Прошло два года работы над темой. Он всё меньше читал и всё чаще ходил в храм. Меньше читал, потому что основное ему теперь стало известно, а чаще ходил в храм, потому что тамплиеры научили его любить и ценить Божественную литургию. Ради Крови Христовой они готовы были пролить всю свою кровь до капли, а мы не всегда готовы пожертвовать воскресеньем. А если жертвуем, то понимаем это как исполнение долга, а не как бесценный дар. По духовному развитию тамплиеры стояли неизмеримо выше современных христиан. Они жили только ради Христа и во Христе. Они Ему ничего не жертвовали, и никакие, даже самые немыслимые свои лишения и страдания они отнюдь не понимали, как исполнение долга. Они просто очень любили Христа, и всем своим существом стремились ко Христу, и жили тем единственным способом, который был им доступен. Тамплиеры восхищались Христом, а потому они были восхитительны. А стоило ли заниматься историей Ордена человеку, который ничему не способен научится у рыцарей Храма? Он оказался способен очень многому научиться у своих друзей-тамплиеров.
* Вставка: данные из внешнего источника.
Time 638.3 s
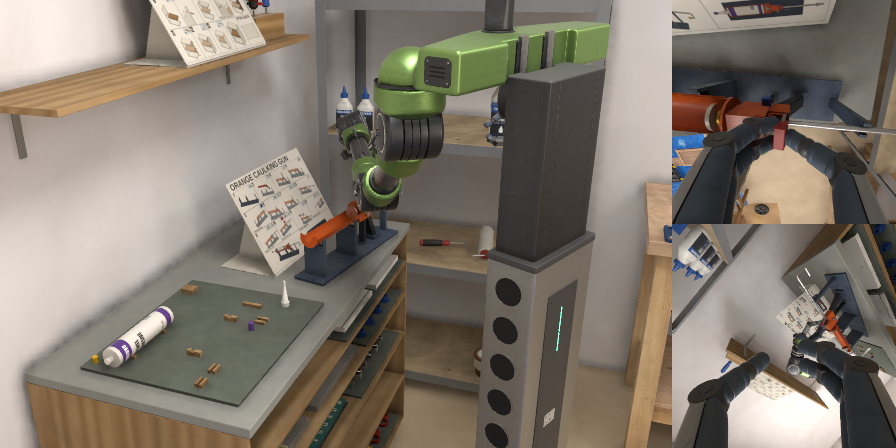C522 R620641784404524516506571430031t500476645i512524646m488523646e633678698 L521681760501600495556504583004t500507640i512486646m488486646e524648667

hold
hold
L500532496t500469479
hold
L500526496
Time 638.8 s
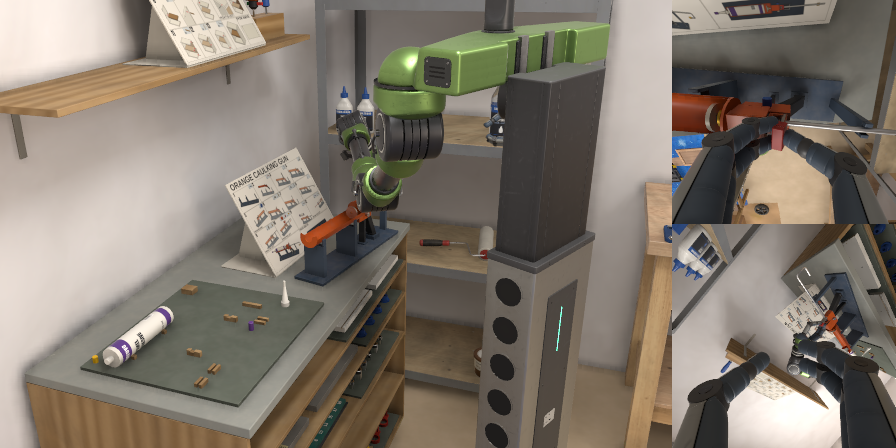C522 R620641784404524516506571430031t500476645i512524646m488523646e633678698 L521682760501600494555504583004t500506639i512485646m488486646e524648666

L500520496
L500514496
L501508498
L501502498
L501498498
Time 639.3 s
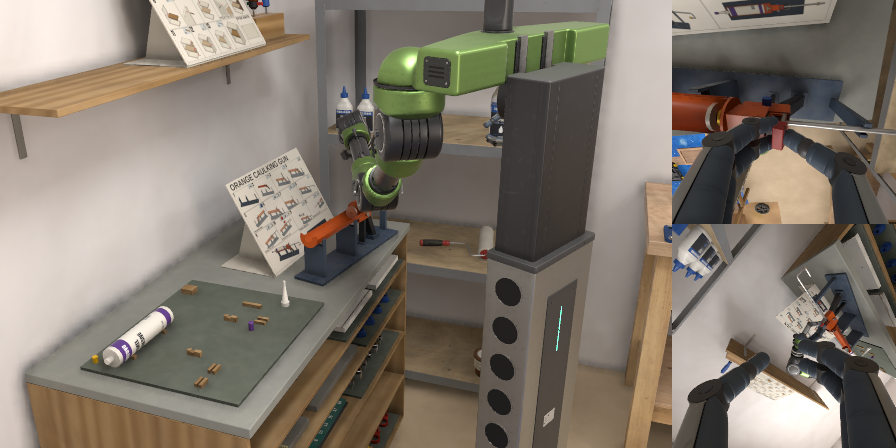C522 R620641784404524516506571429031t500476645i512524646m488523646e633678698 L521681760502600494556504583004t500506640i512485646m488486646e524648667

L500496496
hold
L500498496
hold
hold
Рыцари Храма помогли ему гармонизировать весь его жизненный опыт, выстроить всё, что он пережил и узнал в этой жизни, в цельную и стройную систему. Теперь его уже совершенно перестало смущать преобладание женщин в православных храмах. Конечно, превращение храмов в настоящее бабье царство по-прежнему не радовало, но теперь он понимал, что это отнюдь не есть лицо христианства, не есть производная от христианской доминанты, а лишь нечто преходящее, производное скорее от советской эпохи, от ослабления Церкви, от оскудения веры в душах русских людей. Если вера в Бога станет в России таким же естественным проявлением общественного сознания, каким была на Святой Руси, каким была для тамплиеров — храмы наполнятся мужчинами. А пока во время Божественной Литургии Серёга чувствовал себя не в бабьем царстве, а в обществе Ильи Муромца и Гуго де Пейна, вместе с его первыми наставниками в вере — киевскими монахами.
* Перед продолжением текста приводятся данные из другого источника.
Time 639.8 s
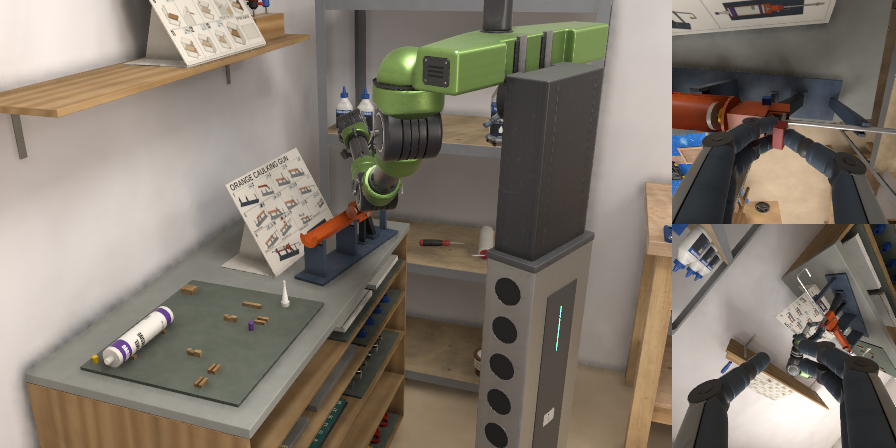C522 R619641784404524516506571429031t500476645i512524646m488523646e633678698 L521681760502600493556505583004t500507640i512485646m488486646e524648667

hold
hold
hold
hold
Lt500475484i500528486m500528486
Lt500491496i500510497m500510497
Вскоре он понял, что не будет защищать диссертацию и даже дописывать не будет, уже хотя бы потому, что всё до настоящего момента написанное отнюдь не достойно молодого советского учёного и никакой защите не подлежит. «Развёл тут, понимаешь, мракобесие, — сказал Серёга самому себе и горько усмехнулся. — Вместо того, чтобы разоблачить эксплуататорскую сущность кровавых монахов, ударился в пропаганду религиозных пережитков. Нет, батенька, это решительно не соответствует духу перестройки, советские люди не позволят отбросить себя обратно во мрак средневековья и скажут своё твердое «нет» свихнувшемуся прихвостню буржуазии, который окопался в МГУ по недосмотру партийных органов.